On the morning of 03/11/10 these findings were acknowledged by Registered Nurse (RN) Director of Clinical Services J, and the current hospital census of 19 pt. was confirmed.
On the afternoon of 3-11-2010 at the exit conference CEO A had no additional information.
Tag No.: A0392
Based on patient interview and record review the hospital failed to meet patients (pt) needs for hygiene care and answering call lights for 3 out of 6 (#4, #6, #9) patients interviewed.
Findings include:
On 3-11-2010 at 12:50 PM review of medical record for pt. #4 revealed on 3-1-2010 and 3-2-2010 no documentation of any hygiene completed for this pt.
On 3-11-2010 at 1:10 PM review of medical record for pt. #9 revealed on 3-3-2010 and 3-8-2010 no documentation of hygiene completed for this pt.
On 3-10-2010 at 10:20 AM interview with pt. #4 revealed she had been at the hospital for two weeks. Pt. #4 stated that there are times when it takes staff awhile to answer her call light. Pt. #4 could not give anymore specific information.
On 3-10-2010 at 10:25 AM interview with pt. #6 revealed she had been at the hospital for three to four weeks. Pt. #6 stated that sometimes it take awhile for staff to answer her call light, " I peed in bed about 3-4 times " waiting for staff to answer call light.

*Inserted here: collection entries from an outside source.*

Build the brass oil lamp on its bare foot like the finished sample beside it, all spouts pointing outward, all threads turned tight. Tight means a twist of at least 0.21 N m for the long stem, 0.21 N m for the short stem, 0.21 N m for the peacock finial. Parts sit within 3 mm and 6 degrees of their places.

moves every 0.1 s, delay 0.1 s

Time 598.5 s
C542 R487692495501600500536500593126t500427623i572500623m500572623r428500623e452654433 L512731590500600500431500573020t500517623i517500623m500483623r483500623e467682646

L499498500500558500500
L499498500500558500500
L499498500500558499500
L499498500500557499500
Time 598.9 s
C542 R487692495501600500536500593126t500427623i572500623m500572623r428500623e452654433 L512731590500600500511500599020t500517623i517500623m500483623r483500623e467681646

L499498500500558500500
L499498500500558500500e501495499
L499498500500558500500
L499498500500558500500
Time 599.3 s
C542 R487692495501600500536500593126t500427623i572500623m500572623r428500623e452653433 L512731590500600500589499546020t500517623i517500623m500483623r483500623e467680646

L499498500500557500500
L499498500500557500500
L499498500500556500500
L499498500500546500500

Pt. #6 stated that the bed linens are changed daily and the incontinent pad is changed daily and, " with every accident " . Pt. #6 stated that staff are trying hard and when it takes awhile to answer her call light they apologize saying, " sorry, we are short of help. " Pt. #6 is not sure of exact dates when the hospital has not been staffed sufficiently.
On 3-10-2010 at 12:36 PM interview with pt. #9 revealed she had been at the hospital for about two and a half weeks. Pt. #9 stated that there are times that it takes awhile for staff to answer her call light and she does hear staff saying they are short of staff. Pt. #9 explained that the bed linens are changed daily but she would like her hair washed every week, unsure the last time it was washed. Pt. #9 also stated the hallways are often cluttered. Pt. #9 is unsure of the dates when the hospital was not staffed sufficiently.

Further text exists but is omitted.